村上春樹『納屋を焼く』考察

 この作品は、村上春樹の短編集『螢・納屋を焼く・その他の短編』(1984)の中に収録されている。

 この短編には、「僕」と「妻」と「彼女」と「彼氏」が登場する。

 「僕」は既婚者だが、ガールフレンドの「彼女」と交際している。「彼女」はパントマイムを習っている。パントマイムは”ない”ものを”ある”かのように演じるものだ。彼女は「蜜柑むき」のパントマイムをよくするが、そのコツについて、「そこに蜜柑があると思いこむんじゃなくて、そこに蜜柑がないことを忘れればいいのよ」と答えている。蜜柑は愛の比喩だろう。彼女にはボーイフレンドが複数人いたが、彼女は愛がないことを忘れることで、ないはずの愛があるかのように演じることが上手なのだ。

 「彼女」はアルジェリアに旅行に行き、三か月後に正式な「彼氏」を連れて帰ってきた。しかし、正式な彼氏と思っているのは「僕」の主観かもしれない。ある時、「彼女」と「彼氏」が「僕」の家に遊びに来る。そこで、「彼女」が酔いつぶれて寝てしまった後、「彼氏」は「納屋を焼く」趣味があると「僕」に告げる。納屋とは何のメタファーなのか。ほとんど見向きもされない納屋とは、第一に夫に愛されていない「妻」のことであろう。「彼氏」は世の中にはそのような納屋が多くあり、自分に焼かれたいと思っているように感じると言う。「彼氏」は納屋を焼くことは犯罪行為だと自覚してもいる。だから、おそらく夫に愛されていない妻をターゲットにして、浮気していることを告げ口して嫉妬の火を焚きつけ、優しく口説いては情欲の火も焚きつけ、女の純真な愛を焼き尽くすのだろう。悪い趣味だ。ただし、「納屋を焼く」ことがしたいのであって、「火事」(家庭を壊すこと)まで起こすつもりはないのだと言う。

 「彼氏」は今度あなたの近くの納屋を焼くと言うので、「僕」は地図を購入して、近所の納屋をすべてチェックして、標的になりそうな納屋を5つ選んで、毎日のランニングのコースに設定して、焼かれていないかチェックした。用意周到に、綿密に。しかし、いつまで経っても納屋は焼けない。久々に「彼氏」に会った時、「僕」は納屋は焼いたのかと訊ねた。「彼氏」は焼いたよと言う。でも、焼けてないはずの納屋はちゃんと存在しつづけている。おかしい。それに、存在しているはずの「彼女」の姿が見えない。ある(存在している)はずのものがなく、ない(存在していない)はずのものはある、という逆転的現象が起こるのである。「彼氏」は、綿密にチェックしていたとしても、近くにありすぎて見落としているのだと言う。「僕」の妻の存在は、この小説ではほとんど語られないので、読者も見落としてしまいがちで、「納屋」とは「彼女」のことだとミスリードされやすいだろう。例えば、きっと「彼女」は「彼氏」に殺されてしまったのだろう、とか。しかし、そうではないと思う。「僕」は近くにある愛に気づかず、気づこうともせず、見当違いなものに目を向けているのである。「彼氏」に妻を寝取られた事実にも気づかずに。

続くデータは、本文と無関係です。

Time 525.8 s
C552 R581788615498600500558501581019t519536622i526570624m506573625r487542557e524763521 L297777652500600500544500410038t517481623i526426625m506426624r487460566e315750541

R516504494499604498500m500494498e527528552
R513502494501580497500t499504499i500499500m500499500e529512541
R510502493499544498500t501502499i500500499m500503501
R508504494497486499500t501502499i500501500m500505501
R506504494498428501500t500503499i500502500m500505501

 しかし、「彼女」の姿が「僕」からも「彼氏」からも見えなくなってしまったのはなぜだろうか。二人にはその理由が分からない。「彼氏」が「妻」に夫の浮気を告げ口し、夫の見えない水面下で「妻」が「彼女」に夫から離れるように計らったという説も考えたが、恐らくそうではない。実はこの「彼氏」もまた、男であり、男であるがゆえに、物事を表面的にしか見れていない。「彼女」はそもそもボーイフレンドを複数抱えている。それに、愛はないのに愛があるかのように演じることに長けている。愛はないことをはじめから知っていて意図的に忘れて交際することのできるような女だ。それなのに、「彼氏」は彼女の愛を信じてしまっている。さらに、「彼女」は「僕」をとても信頼していたとさえ思い込んでいる。「僕」も、「彼女」と「彼氏」は正式な恋人だと思い込んでいるし、彼女の動機を何かもっと本能的で単純なものだと考えている。愛があると思い込んでしまっている。盲点である。こうして見ると、「彼女」に納屋を焼かれていたのは男たち自身の方かもしれない。「彼女」は、そんな男たちに飽きて、別のボーイフレンドの元へと去ってしまっただけなのではないだろうか。男たちはそんなことが起きていることに何も気づかず、不思議なこともあるものだなと思いつつも、これからも表面的に生きて、歳を重ねていくのだろう。